Yes, but if I am not wrong, the result here can be put on Edmund's plot, given the Bayeselo results and the true percentages, in the plot "White Score against Elo-delta". Your wondering of compression came from that plot.

For a Logistic model with (small) draw margin m, the probability for a draw (L(x+m) - L(x-m) ~ d/dx L(x)) is proportional to the probability for one loss + one win (L(x) * (1 - L(x))). So one observed draw has the same effect on the likelihood of x (the rating difference) as one win + one loss.

With N wins and M losses the likelihood od x is L(x)^N * (1-L(x))^M, which is maximum when

(N*L(x)^(N-1) * (1-L(x))^M - M*L(x)^N * (1-L(x))^(M-1)) * dL/dx(x) = 0

or

N*(1-L(x)) = M*L(x)
N = (N+M) * L(x)
L(x) = N/(N+M)

i.e. the expected formula based on the fraction of wins.

But as draws count for win + loss, a 15-5 result based on 15 wins and 5 losses has L(x) = 0.75, while one based on 10 wins plus 10 draws would give the same as for 20 wins plus 10 losses, i.e. L(x) = 0.66.
That' fine, I already saw something similar, is the draw just proportional to 1 win and 1 loss, or exactly equal? Second, I don't think draws are equal to anything win-loss in statistical weight sense (be it for maximum likelihood method), one has to use some summed-up trinomial distribution giving the same percentage, with varying N,M, Draws.
My problem is a bit different, if you are right, then I don't know what "rating" is supposed to mean. In absence of any other information, what is the rating difference between two engines scoring +60 =30 -10 against each other? Is it hard and I cannot do that by hand?

Kai

Re: EloStat, Bayeselo and Ordo

Posted: Sun Jun 24, 2012 10:05 pm
hgm wrote:There are two separate issues here: the correctness of the model, ( Logistic, Gaussian, linear) and the correctness of the analysis once the model is given (to determine the parameters).
Yes, but if I am not wrong, the result here can be put on Edmund's plot, given the Bayeselo results and the true percentages, in the plot "White Score against Elo-delta". Your wondering of compression came from that plot.

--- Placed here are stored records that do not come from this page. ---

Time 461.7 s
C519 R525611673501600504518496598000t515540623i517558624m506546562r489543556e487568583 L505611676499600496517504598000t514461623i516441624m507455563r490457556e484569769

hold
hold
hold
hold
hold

For a Logistic model with (small) draw margin m, the probability for a draw (L(x+m) - L(x-m) ~ d/dx L(x)) is proportional to the probability for one loss + one win (L(x) * (1 - L(x))). So one observed draw has the same effect on the likelihood of x (the rating difference) as one win + one loss.

With N wins and M losses the likelihood od x is L(x)^N * (1-L(x))^M, which is maximum when

(N*L(x)^(N-1) * (1-L(x))^M - M*L(x)^N * (1-L(x))^(M-1)) * dL/dx(x) = 0

or

N*(1-L(x)) = M*L(x)
N = (N+M) * L(x)
L(x) = N/(N+M)

i.e. the expected formula based on the fraction of wins.

But as draws count for win + loss, a 15-5 result based on 15 wins and 5 losses has L(x) = 0.75, while one based on 10 wins plus 10 draws would give the same as for 20 wins plus 10 losses, i.e. L(x) = 0.66.
That' fine, I already saw something similar, is the draw just proportional to 1 win and 1 loss, or exactly equal? Second, I don't think draws are equal to anything win-loss in statistical weight sense (be it for maximum likelihood method), one has to use some summed-up trinomial distribution giving the same percentage, with varying N,M, Draws.
My problem is a bit different, if you are right, then I don't know what "rating" is supposed to mean. In absence of any other information, what is the rating difference between two engines scoring +60 =30 -10 against each other? Is it hard and I cannot do that by hand?

Kai
How is it explained that you copy the same results 4 times and obtained different results? that is not related to draws or anything like that.

Miguel

Re: EloStat, Bayeselo and Ordo

Posted: Sun Jun 24, 2012 10:21 pm
Laskos wrote:The correct rating here is -191, 0, 191 [...] and is derived analytically
In general there is no such thing like an (absolutely) "correct rating". The mapping between winning percentage (or probability) and rating difference depends on the underlying rating model, and there is more than one model, and not all three programs you are comparing use the same model AFAIK.

Furthermore, as HGM has shown, also the number of draws has an influence on the ratings. In addition to that, BayesElo (I don't know about Ordo here) also accounts for the colors. I don't know whether the (roughly) 55% win rate for White was considered in your example since you didn't mention it.

Sven